LightGBM is a gradient boosting classifier in machine learning that uses tree-based learning algorithms. It is designed to be distributed and efficient with faster drive speed and higher efficiency, lower memory usage and better accuracy. In this article, I will introduce you to a tutorial on LightGBM in Machine Learning using Python.
What is LightGBM in Machine Learning?
In machine learning, the LightGBM classifier is part of the Boosting family, and today it is the most common classification model in the machine learning community. LightGBM is a powerful machine learning model that can be shaped depending on the task you are working on.
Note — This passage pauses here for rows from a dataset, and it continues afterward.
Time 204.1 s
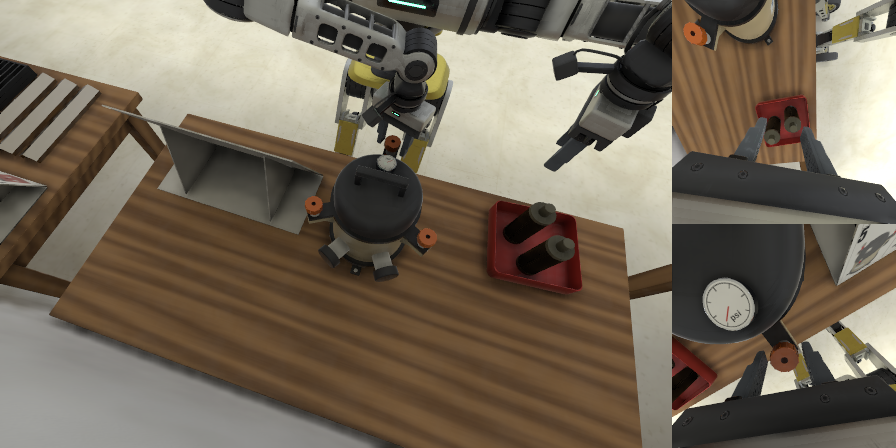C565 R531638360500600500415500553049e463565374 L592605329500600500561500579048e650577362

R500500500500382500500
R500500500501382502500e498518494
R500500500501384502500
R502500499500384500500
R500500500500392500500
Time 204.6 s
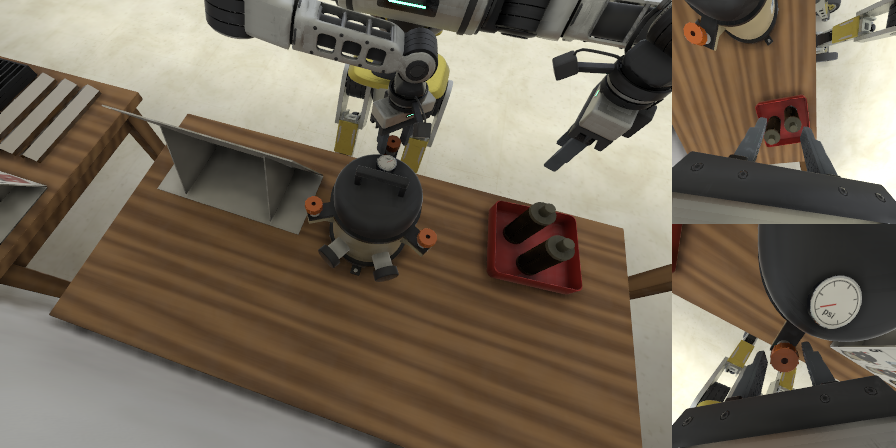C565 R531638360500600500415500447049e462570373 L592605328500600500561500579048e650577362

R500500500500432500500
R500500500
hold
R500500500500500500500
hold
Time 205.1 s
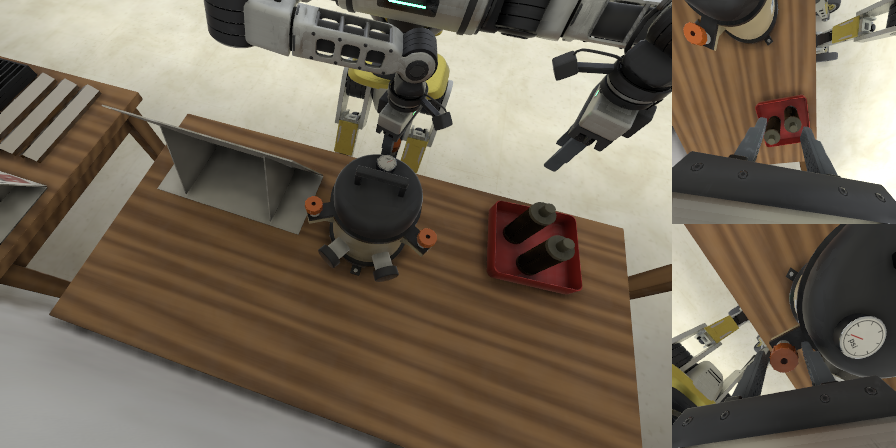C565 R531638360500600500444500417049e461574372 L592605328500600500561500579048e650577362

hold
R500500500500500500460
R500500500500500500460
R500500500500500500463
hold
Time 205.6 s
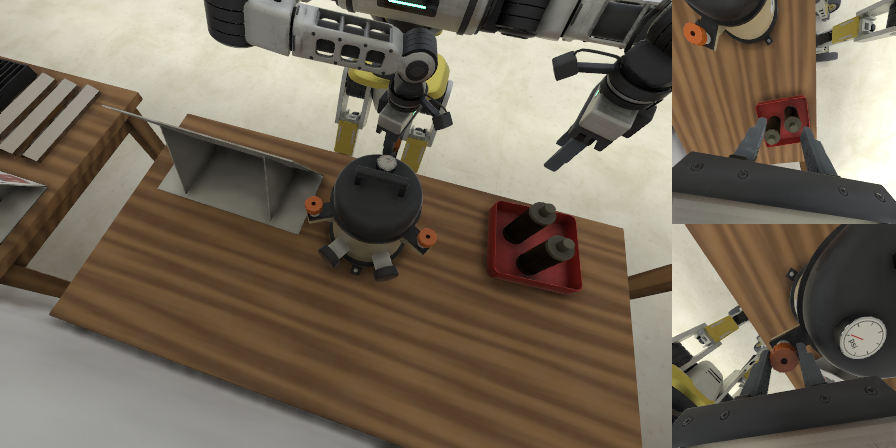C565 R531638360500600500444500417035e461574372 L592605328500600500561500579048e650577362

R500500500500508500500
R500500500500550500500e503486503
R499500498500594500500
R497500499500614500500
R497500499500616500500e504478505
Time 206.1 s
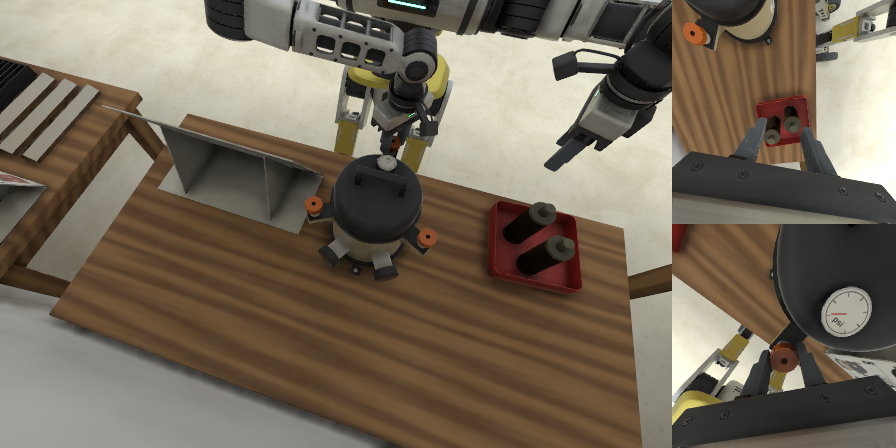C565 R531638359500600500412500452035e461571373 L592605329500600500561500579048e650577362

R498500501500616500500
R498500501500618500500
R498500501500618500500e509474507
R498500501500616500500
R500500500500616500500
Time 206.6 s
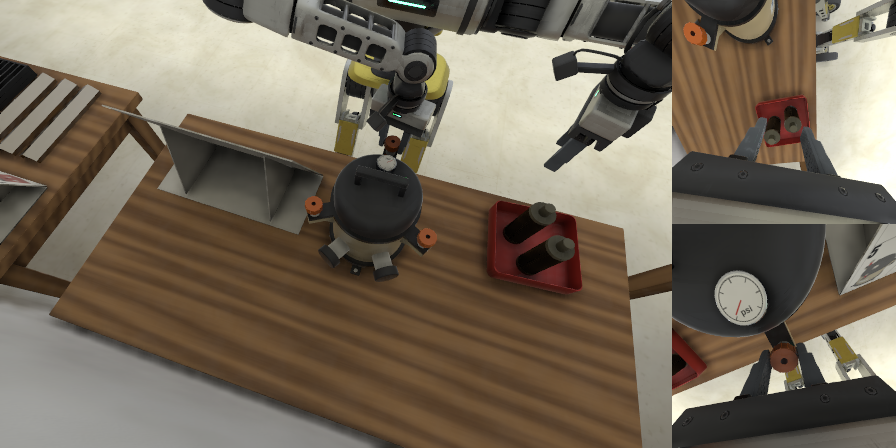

Let’s say if you are working on the regression problem you have to use the LightGBM Regressor model, and if you are working on a classification problem you have to use the LightGBM Classifier model.
In this article, I will present a tutorial on the LightGBM model on the classification problem. But in general, it supports the following applications:
- binary classification
Now let’s start with a tutorial on LightGBM in Machine Learning. I’ll start this task by importing the necessary Python libraries and the dataset:
The dataset I’m using here is a classification dataset where the task is about to classify a creature. There are 3 classes in the target function, ghouls, goblins and ghosts. We will try to predict the class of the creature based on independent characteristics.
Now before moving forward let’s have a quick look at the training and test sets:
Let’s prepare the tarin_data for the LightGBM classifier. I will change the type of the categorical column from colour, and also change the target column, “type”, to full. The color column is nominal, so we’ll be using hot encoding, but in pandas, there is the “get_dummies” function which is very useful, easy to use, and does the same with hot encoding.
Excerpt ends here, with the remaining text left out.